Le choix du test de stimulation le plus approprié et
des valeurs seuils de taux d’hormone de croissance
(GH), ainsi que la dose optimale à administrer pour
améliorer les paramètres métaboliques liés au déficit
en GH, ont été discutés dans cette session. E. Thomas
a rappelé que, à l’heure actuelle, les recommandations
indiquent de traiter les adolescents présentant un
pic de GH inférieur à 5 mU/l avec une dose entre 0,3
et 1 mg/j.
•• Le dernier sujet a traité de l’hyperplasie congénitale des surrénales à cet âge charnière de la vie. A.
Brac de la Perrière, de Lyon, a rappelé la difficulté du
traitement, notamment dans les formes classiques.

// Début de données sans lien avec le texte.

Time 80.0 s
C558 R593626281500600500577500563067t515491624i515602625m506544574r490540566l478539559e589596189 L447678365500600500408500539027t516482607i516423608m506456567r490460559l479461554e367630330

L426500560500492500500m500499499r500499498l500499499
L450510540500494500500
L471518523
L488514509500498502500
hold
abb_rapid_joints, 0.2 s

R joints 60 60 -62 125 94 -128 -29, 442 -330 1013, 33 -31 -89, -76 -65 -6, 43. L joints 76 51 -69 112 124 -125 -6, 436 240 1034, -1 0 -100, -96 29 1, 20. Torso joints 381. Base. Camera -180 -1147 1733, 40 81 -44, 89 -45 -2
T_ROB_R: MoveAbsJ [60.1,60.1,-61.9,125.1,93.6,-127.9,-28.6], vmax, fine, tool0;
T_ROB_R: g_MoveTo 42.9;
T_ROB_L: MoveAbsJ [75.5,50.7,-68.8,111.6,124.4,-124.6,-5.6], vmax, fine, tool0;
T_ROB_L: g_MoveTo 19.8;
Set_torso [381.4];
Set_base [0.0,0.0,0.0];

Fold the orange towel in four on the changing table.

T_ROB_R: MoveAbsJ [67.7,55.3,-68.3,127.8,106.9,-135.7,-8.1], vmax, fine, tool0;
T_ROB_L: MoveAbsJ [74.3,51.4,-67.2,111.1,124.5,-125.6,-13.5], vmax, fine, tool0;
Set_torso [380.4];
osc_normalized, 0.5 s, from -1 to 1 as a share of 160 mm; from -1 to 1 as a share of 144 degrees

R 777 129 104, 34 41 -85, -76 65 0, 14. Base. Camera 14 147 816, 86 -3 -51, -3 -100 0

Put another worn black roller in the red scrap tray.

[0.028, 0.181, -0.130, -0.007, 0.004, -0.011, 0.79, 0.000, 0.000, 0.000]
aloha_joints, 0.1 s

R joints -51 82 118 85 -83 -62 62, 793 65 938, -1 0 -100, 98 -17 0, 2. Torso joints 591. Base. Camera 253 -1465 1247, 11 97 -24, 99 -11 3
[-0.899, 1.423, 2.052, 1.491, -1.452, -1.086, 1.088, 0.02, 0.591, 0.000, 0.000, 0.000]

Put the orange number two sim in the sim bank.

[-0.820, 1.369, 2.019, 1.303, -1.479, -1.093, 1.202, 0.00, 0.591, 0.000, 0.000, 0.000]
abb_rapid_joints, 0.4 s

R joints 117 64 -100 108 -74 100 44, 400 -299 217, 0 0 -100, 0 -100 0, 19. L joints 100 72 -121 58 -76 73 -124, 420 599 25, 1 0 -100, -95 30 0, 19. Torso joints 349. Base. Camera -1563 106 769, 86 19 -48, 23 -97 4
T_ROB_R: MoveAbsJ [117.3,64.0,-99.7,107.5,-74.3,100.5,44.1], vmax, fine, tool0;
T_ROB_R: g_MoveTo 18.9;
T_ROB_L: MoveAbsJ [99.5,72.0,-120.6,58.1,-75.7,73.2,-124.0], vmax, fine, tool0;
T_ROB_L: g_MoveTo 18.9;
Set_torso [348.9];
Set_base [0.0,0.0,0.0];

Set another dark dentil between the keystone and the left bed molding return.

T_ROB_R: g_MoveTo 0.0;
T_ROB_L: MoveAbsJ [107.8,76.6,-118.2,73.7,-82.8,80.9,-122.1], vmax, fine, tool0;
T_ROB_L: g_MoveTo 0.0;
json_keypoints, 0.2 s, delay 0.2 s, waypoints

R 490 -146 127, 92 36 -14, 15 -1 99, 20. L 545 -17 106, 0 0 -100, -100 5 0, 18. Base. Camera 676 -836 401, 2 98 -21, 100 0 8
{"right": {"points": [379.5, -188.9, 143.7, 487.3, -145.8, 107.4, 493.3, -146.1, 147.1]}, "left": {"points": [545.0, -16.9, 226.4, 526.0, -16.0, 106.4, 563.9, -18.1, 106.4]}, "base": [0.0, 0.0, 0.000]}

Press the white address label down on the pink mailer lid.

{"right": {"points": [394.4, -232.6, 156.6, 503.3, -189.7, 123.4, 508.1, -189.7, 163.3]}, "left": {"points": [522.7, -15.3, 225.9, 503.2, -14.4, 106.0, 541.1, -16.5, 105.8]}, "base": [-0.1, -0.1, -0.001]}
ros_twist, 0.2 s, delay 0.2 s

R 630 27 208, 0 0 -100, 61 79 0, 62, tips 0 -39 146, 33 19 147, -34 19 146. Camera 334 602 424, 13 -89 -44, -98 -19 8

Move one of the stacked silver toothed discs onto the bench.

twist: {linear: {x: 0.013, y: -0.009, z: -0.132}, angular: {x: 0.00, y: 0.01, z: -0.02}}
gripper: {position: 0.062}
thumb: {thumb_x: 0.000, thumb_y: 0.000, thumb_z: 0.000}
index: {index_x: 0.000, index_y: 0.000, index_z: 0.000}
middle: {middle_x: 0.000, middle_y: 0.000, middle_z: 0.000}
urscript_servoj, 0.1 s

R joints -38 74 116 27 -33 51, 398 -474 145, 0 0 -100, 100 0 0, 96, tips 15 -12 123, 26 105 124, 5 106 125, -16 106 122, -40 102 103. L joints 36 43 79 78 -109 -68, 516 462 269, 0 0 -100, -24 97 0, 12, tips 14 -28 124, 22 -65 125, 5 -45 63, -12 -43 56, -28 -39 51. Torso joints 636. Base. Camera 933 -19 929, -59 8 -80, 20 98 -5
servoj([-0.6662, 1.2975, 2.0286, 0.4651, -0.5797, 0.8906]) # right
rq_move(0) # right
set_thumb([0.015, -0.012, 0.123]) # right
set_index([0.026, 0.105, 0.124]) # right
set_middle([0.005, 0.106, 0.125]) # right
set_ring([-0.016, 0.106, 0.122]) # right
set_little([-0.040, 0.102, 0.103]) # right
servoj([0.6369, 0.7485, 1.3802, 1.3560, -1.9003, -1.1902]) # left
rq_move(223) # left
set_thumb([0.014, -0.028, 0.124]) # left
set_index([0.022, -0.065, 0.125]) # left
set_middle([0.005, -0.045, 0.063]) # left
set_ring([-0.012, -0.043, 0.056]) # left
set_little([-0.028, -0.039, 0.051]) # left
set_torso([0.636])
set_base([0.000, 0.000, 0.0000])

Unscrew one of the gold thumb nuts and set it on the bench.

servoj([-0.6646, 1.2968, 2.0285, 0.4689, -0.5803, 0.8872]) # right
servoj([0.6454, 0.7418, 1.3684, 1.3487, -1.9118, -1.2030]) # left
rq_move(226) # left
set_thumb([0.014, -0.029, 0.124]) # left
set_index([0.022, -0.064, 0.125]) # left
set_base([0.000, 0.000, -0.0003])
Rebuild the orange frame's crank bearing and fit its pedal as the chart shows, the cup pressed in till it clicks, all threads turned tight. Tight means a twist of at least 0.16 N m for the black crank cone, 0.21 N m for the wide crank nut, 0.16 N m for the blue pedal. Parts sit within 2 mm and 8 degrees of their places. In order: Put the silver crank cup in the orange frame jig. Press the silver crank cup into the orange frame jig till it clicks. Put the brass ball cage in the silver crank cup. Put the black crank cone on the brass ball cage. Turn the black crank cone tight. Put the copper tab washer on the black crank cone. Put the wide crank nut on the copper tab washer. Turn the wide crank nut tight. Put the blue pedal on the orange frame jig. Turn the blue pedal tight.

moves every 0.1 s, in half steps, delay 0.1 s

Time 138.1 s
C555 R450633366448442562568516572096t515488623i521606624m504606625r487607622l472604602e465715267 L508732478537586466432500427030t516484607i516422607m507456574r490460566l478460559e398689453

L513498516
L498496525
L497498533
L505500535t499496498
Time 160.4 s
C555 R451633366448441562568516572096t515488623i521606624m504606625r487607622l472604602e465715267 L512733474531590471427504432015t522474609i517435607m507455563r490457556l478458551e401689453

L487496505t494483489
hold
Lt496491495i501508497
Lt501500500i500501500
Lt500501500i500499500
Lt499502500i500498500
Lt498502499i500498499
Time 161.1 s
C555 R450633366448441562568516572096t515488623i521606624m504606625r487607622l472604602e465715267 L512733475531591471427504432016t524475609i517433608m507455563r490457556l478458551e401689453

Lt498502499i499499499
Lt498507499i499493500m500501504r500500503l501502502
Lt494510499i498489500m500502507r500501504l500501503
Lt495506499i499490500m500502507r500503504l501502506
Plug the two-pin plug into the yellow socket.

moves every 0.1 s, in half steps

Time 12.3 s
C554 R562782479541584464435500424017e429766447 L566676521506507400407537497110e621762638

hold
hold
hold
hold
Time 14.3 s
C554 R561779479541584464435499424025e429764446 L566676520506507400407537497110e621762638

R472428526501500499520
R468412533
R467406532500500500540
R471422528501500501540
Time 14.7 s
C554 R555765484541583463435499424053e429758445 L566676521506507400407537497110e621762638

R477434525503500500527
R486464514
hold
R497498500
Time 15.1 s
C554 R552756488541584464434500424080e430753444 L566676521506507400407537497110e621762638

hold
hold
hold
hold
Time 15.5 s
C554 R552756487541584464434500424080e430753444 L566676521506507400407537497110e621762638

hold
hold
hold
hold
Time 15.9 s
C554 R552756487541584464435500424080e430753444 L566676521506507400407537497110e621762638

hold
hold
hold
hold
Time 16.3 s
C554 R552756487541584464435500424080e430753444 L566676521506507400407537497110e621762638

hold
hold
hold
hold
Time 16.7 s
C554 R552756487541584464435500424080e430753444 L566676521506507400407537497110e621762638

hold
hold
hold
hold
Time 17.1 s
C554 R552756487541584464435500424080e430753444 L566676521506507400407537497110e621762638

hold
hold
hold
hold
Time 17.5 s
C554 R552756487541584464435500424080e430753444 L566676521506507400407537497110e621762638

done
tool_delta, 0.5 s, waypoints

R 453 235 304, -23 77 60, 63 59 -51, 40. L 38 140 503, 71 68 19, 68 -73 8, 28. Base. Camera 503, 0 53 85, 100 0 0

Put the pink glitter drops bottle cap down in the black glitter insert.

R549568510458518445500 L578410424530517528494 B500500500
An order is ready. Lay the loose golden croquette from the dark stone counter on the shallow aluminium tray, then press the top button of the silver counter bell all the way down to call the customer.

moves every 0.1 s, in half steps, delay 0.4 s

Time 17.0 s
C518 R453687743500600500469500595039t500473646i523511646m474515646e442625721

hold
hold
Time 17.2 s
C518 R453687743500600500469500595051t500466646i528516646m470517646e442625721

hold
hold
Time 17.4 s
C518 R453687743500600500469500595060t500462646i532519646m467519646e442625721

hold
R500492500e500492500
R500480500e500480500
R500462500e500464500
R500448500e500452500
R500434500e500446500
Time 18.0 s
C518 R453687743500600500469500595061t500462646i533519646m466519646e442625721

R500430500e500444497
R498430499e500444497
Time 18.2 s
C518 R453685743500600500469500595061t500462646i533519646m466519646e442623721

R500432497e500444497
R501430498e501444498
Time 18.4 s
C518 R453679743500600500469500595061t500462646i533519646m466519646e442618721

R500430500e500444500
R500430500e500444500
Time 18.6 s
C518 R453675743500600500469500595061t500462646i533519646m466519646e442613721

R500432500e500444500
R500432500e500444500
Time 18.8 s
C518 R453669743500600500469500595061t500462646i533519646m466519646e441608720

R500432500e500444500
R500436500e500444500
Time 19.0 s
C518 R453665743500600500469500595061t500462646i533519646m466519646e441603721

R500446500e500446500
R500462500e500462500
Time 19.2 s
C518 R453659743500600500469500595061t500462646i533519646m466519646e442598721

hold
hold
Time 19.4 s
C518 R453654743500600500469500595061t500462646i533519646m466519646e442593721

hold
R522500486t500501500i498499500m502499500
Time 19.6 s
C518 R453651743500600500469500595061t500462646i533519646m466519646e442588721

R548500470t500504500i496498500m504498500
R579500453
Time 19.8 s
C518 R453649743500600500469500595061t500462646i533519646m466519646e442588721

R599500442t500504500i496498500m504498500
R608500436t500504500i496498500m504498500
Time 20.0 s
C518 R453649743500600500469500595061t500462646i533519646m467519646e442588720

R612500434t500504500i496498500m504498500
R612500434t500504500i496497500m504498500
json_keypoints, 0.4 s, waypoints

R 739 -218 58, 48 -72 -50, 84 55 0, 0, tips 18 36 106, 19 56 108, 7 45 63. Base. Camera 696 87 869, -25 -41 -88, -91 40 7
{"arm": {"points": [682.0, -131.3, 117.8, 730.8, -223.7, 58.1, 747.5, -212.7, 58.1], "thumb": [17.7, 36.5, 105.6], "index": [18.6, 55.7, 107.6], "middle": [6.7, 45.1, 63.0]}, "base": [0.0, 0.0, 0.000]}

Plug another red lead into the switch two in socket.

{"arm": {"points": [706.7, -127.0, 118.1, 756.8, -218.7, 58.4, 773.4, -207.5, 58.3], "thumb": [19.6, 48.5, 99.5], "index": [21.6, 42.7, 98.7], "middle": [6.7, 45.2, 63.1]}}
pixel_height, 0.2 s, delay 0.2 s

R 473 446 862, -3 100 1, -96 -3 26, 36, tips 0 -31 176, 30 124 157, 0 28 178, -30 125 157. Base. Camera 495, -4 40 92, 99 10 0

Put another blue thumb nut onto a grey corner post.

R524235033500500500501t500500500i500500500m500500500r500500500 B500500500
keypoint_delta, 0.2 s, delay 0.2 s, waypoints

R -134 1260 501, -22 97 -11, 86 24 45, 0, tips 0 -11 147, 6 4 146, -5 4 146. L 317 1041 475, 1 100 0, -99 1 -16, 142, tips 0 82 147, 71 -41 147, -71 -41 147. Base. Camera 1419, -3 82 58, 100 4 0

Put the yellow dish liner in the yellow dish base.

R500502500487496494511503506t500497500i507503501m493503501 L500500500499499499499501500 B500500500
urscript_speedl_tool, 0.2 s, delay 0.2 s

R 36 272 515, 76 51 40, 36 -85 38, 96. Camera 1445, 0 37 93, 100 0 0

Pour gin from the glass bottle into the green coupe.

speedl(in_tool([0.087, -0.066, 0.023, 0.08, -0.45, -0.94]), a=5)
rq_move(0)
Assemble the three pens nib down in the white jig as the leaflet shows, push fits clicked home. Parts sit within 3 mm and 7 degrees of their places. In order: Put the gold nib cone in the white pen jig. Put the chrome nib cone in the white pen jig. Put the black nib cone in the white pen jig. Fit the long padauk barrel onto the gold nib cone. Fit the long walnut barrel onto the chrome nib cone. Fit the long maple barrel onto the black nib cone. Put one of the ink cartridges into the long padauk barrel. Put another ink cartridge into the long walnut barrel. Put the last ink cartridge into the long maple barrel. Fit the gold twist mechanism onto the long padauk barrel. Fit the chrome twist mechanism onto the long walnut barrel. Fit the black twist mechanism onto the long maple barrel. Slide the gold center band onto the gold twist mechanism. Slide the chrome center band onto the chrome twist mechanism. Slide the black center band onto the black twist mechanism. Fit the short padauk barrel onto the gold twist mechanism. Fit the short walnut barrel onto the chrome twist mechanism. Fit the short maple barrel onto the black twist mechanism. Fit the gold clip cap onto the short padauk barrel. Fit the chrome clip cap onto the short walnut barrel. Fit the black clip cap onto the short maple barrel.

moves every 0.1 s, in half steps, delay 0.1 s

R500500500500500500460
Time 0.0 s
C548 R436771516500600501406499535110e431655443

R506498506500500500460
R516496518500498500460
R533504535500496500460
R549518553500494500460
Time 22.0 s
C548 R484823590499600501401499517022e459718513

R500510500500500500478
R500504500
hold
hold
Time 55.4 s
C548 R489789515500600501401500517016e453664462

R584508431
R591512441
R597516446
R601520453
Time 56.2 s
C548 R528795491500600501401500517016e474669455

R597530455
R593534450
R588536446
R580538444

Le traitement vise à atteindre des doses suffisantes
pour éviter l’insuffisance surrénale aiguë et contrôler l’hyperandrogénie, et des doses minimales pour
éviter le ralentissement statural et la prise de poids
importante. À l’adolescence viennent se rajouter les
risques fracturaire et cardiovasculaire, justifiant de
se reposer la question des doses de glucocorticoïdes
optimales et des moyens de surveillance (surveillance
biologique mais également radiologique régulière telle
que l’ostéodensitométrie osseuse). Les études récentes
s’intéressent de plus à la qualité de vie et à la fertilité,
notamment chez les femmes, toutes 2 souvent altérées
dans cette pathologie. Ces études remettent en question l’intérêt des traitements contraceptifs oraux et des
médicaments à visée antiandrogénique, ainsi que la
place de la dexaméthasone. À Lyon, A. Brac de Perrière
rapporte l’évolution plutôt satisfaisante d’une petite
cohorte féminine âgée actuellement de 20 à 30 ans,
notamment dans le cas des formes classiques. Cette
cohorte compte 60 % de jeunes femmes ayant une vie
sexuelle régulière et aucune complication métabolique
ou surrénalienne. Elle a, à cette occasion, montré les
effets potentiellement délétères à long terme des glucocorticoïdes et donc conseillé de bien veiller à revoir à
la baisse les doses d’hydrocortisone, notamment après
les premières années de vie.
Conclusion
Pour conclure sur l’adolescent, nous rappellerons que
la qualité de la transition entre le pédiatre et l’endocrinologue adulte au cours de cette période de la vie
marquée par de nombreux changements et la fin de
la supervision des soins par les parents, ainsi que la
continuité dans la prise en charge, ont été évoquées
dans chacune des sessions comme un élément clé de
la réussite du suivi des patients. Ainsi, ces sessions,
véritables collaborations entre les sociétés d’endocrinologie pédiatrique (Société française d’endocrinologie
et diabétologie pédiatrique [SFEDP]) et adulte (Société
française d’endocrinologie [SFE]), montrent bien l’intérêt
prêté par chacun à l’enjeu de la période de transition
dans les pathologies endocriniennes.